Today’s Edition (Vol 2, No. 70) Painful progress.
The week has been filled with angst, relief, and renewed disappointment over police shootings of unarmed Black citizens. Despite the tumult and grief, Joe Biden continues the hard work of governing a great nation. Before the weekend, let’s review just a few of the positive developments that never would have happened under the previous president.
1. Biden renews U.S. leadership in the fight to slow climate change.
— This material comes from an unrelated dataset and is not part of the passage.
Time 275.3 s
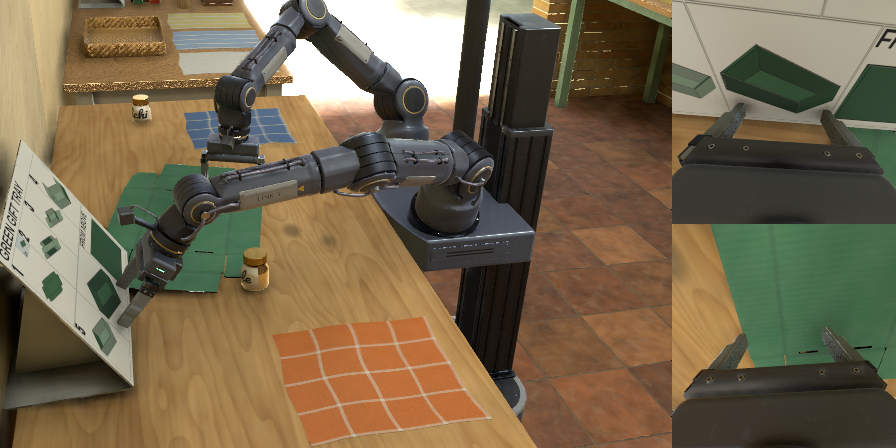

Biden led a climate summit of forty world leaders from the East Room of the White House. In a meeting that the Washington Post described as surreal, Biden promised to cut U.S. greenhouse gas emissions to 50% of their 2005 levels by the end of this decade. It is an ambitious goal that recognizes the damage inflicted to international trust in the U.S. by the previous president. As explained in Vox, the ambition of Biden’s goal is a deliberate effort to make up for lost time and rebuild trust among nations who felt burned by the prior president’s abrupt withdrawal from the Paris Climate Accords:
[W]hen the US officially exited the Paris climate agreement in November, it became the only country to back out, which was particularly frustrating for countries that joined and came up with targets at the US’s behest. So, the new, more ambitious commitment from the US (following Biden’s reentry into the agreement in January) is an important way to rebuild trust.
See Vox, “Earth day summit: 5 things to know about Biden’s climate change goal for 2030.”
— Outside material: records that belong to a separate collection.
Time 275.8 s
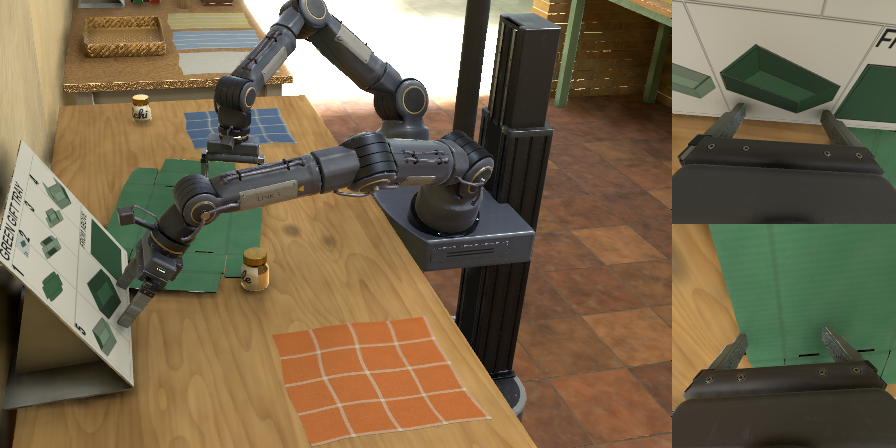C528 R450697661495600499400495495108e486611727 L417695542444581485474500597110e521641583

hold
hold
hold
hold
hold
“Rebuilding trust” by demonstrating leadership—there is a concept that was sorely lacking over the last four years!
2. Biden manages to engage Republicans in the process of governing.
Biden’s aggressive effort to pass a $2 trillion infrastructure bill is popular among Americans—but not among congressional Republicans. Still, it’s hard to oppose spending money to upgrade roads, bridges, schools, hospitals, broadband connectivity, semiconductor manufacturing, renewable energy, and the electrical grid. So, Republicans in Congress have finally engaged in the legislative process by offering a competing bill. Well, it is more of an outline of a draft of the plan for a bill they might release in the future, but that’s better than nothing. It appears that Republicans hoped to offer a “bill” that is so patently inadequate that it would provide a fig-leaf to cover their “No” vote against Biden’s proposed bill. See Talking Points Memo, “Republicans Release Draft Version Of Plan To Vote Against Biden Infrastructure Package.” The $568 billion counter proposal reduces Biden’s plan by nearly 70% by defining “infrastructure” as including only items built with materials used by the Roman Empire. (Note to new readers: That was a joke, which used sarcasm. In fact, the GOP draft defined “infrastructure” as including only items built with materials used by the Mesopotamian Empire.)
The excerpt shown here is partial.